|5.3.12 Kitchens in standard containers|
Careless packing in the container considerably increases transport risks. Damage is inevitable if the ships carrying the containers encounter severe weather.
Reference is made in connection with this photograph to the "General notes on packing box containers", "General cargo in box containers" and "Basic stowage methods". Packing without gaps is intended to deprive packages of the ability to move even slightly during container transport. Deciding how to pack fragile components, such as granite work surfaces or kitchen units with glass panels, is not simple. Such components are best packed lengthwise and on edge for road and rail transport and for athwartships stowage of the container on board ship. For standard transport on board ship in fore and aft stowage, they should preferably be packed crosswise and on edge.
This latter variant is only feasible for relatively short components whose length does not exceed the width or height of the container. Longer work surfaces inevitably have to packed lengthwise and on edge.
The work surfaces must be packed so compactly that they have absolutely no freedom of movement. Cushioning materials must not be used as the continual motion of the ship and the consequent compaction of the material will create space for the cargo to move about in, so greatly promoting the risk of damage.

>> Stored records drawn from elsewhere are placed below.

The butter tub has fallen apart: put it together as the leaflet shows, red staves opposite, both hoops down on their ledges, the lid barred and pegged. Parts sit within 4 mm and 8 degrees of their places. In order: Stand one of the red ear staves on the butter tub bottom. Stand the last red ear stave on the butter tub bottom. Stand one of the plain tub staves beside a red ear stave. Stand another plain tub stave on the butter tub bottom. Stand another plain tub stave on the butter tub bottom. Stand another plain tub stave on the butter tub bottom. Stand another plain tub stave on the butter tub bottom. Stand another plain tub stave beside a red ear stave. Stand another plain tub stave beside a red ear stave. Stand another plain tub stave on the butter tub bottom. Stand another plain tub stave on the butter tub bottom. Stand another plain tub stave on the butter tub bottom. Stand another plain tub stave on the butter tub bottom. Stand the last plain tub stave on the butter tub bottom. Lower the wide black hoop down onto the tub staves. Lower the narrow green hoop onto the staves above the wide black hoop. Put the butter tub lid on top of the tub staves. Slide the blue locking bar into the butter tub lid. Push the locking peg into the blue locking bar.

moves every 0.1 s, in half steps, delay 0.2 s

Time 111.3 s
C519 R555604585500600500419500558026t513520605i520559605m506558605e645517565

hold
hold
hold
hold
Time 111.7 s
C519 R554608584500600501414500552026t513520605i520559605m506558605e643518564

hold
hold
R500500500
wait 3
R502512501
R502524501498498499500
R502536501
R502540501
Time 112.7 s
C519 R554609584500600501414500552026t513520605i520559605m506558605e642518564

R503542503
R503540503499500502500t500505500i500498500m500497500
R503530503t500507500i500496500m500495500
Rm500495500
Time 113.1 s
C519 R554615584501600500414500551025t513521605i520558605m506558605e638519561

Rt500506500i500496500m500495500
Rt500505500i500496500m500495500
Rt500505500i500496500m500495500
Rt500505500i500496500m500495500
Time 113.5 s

Sufficiently rigid wooden members (1) protect the vertically packed granite slabs (2) from breakage. Another packing option is to use A-frames.
The granite slabs must be secured on the A-frames with a sufficient quantity of strapping. The frames themselves must either be blocked, lashed or stowed so compactly by other items of cargo that they are prevented from moving at all in the container.
Any packages containing electrical items must be packed in such a way that they are not exposed to harmful pressure: It is essential to comply with any printed handling symbols, in this case: protect from lateral stresses. If required, the items of cargo must be protected with inserted bracing.
Lateral forces are kept away from the sensitive package by means of horizontal wooden members (a) in conjunction with wooden uprights (b).
Consistently neat and tidy packing is an essential prerequisite. Damage is inevitable when cargo is packed as shown. "Securing" the packages in the door area with webbing belts is useless. If an interlocked stow cannot be created, wooden lattices or similarly effective methods must be used to provide a secure cargo end face.
Depending on the destination, care may have to taken to ensure that cardboard packaging and the steel container walls do not come into direct contact. If cardboard packaging containers come into contact with condensation, they will soften and the contents will be damaged. In this case too, the negligent packing and inadequate cargo securing merit the severest criticism.